Since factor analysis primarily reflects the statistical characteristics of the data and is insufficient in representing the spatial distribution of the data, it is necessary to perform MIDW interpolation analysis. Using the GeoDAS 4.0 software [
34], MIDW interpolation was applied to the F2 factor scores and the Cu element concentrations (
Figure 2). The resulting interpolation maps show similar high-value areas, mainly distributed across four stratigraphic units: the Cryogenian System (Cri), Cambrian (Є), Silurian(S), and Ordovician(O) strata. Compared to the high anomaly zones in the F2 factor score interpolation map, the high anomaly zones in the Cu element MIDW interpolation map more closely correspond to the Yaolinghe Group of the Cryogenian System. Meanwhile, the F2 factor score interpolation map emphasizes anomalies in the eastern part of the study area.

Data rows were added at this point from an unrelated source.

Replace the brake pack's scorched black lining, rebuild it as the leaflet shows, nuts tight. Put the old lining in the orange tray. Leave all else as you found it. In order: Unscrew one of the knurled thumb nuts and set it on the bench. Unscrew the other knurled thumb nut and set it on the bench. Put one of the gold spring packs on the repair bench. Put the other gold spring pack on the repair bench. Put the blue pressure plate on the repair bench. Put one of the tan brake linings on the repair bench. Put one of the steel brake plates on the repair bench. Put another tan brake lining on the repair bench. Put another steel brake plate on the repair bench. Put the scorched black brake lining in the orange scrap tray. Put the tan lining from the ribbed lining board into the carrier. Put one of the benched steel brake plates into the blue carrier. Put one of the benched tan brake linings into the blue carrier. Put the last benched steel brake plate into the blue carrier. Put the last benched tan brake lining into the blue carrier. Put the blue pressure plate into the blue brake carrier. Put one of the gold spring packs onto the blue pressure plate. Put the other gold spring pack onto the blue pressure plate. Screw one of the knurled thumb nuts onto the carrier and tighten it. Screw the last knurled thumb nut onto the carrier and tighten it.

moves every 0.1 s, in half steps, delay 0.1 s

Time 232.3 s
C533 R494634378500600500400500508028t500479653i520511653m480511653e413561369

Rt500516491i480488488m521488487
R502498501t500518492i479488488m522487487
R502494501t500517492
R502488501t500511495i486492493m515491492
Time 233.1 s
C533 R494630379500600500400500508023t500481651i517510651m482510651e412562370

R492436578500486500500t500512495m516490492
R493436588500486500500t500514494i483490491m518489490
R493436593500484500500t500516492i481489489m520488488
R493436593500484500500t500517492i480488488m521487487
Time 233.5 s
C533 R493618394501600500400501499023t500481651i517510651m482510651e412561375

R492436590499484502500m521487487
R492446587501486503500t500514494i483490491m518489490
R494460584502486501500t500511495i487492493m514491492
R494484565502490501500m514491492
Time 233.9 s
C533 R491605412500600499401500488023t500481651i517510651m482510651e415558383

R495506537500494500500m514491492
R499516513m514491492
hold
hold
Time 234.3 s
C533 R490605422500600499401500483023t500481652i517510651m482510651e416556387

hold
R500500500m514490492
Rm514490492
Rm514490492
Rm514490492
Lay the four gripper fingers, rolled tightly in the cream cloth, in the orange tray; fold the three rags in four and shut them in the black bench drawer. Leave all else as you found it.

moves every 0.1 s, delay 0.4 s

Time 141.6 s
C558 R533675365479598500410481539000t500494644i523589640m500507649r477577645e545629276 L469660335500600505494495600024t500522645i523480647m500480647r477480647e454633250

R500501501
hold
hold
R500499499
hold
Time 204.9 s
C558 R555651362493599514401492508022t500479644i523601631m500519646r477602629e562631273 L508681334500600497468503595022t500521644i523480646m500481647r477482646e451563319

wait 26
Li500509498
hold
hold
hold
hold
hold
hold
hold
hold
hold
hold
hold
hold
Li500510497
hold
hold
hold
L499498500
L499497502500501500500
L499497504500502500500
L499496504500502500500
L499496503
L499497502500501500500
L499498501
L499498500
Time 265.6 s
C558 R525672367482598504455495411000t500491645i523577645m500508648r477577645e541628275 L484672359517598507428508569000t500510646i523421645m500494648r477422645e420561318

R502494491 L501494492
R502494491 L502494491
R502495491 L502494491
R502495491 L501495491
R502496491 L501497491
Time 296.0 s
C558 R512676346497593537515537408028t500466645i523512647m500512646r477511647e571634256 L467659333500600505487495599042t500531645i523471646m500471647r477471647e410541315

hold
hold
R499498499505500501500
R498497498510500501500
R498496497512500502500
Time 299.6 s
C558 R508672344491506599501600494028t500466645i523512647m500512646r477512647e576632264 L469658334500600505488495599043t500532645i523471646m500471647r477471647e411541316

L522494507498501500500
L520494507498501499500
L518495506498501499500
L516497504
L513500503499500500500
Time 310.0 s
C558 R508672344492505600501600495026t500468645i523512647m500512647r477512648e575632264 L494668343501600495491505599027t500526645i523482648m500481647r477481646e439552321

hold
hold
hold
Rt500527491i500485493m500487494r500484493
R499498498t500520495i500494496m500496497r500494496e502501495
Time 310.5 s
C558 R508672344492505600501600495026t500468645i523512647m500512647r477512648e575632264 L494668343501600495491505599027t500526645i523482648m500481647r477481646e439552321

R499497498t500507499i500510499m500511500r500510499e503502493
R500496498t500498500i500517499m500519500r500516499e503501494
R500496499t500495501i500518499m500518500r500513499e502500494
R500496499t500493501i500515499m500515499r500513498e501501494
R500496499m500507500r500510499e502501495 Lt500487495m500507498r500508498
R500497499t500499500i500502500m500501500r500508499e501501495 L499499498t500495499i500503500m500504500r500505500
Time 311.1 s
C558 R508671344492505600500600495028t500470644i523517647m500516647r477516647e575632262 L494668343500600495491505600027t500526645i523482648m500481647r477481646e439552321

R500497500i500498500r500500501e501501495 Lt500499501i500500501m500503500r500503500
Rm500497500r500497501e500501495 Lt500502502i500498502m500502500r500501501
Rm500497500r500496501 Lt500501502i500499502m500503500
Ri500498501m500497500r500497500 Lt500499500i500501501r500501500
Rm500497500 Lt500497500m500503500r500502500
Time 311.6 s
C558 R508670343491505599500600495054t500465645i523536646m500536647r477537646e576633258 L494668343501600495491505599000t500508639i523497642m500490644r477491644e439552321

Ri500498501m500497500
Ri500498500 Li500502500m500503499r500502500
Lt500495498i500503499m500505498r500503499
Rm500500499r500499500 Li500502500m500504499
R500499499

After performing C-A fractal analysis on the IDW interpolation maps of F2 factor scores and Cu element concentrations, the cutoff points were obtained to distinguish between background areas and anomalous areas (
Figure 3). The blue line is a segmented line that divides the data into three parts, and the red line is a linear fitting line for the data of different segments. The blue dots represent logA(
ρ) (logarithm of the area of anomalies with concentration exceeding the threshold
ρ vs. logarithm of
ρ). The anomaly zones were classified into weak, moderate, and strong anomaly regions (
Figure 4). From the figures, it can be observed that the majority of the area in the F2 factor score map corresponds to weak anomalies after C-A analysis, with the moderate and strong anomaly zones being too limited in extent to serve as reliable indicators for mineral exploration. For the Cu element map, there are 21 known mineral deposits located within the moderate anomaly zones; however, the moderate anomaly area is excessively large, making it difficult to pinpoint potential unknown deposits. Therefore, the Cu element data were further processed by filtering out outliers beyond the range of mean ± 3 standard deviations, followed by generating a new IDW interpolation map and subsequent C-A fractal analysis (
Figure 5). Although the anomaly zones became more constrained after this processing, the number of known mineral deposits within the moderate anomaly zone decreased to 14. These results highlight the limitations of raw geochemical data in distinguishing mineralized anomalies from background enrichment. The complex distribution of Cu anomalies suggests that a comprehensive analysis integrating geological settings (e.g., structures, stratigraphy, magmatism) is essential to constrain ore-forming processes and prospecting targets.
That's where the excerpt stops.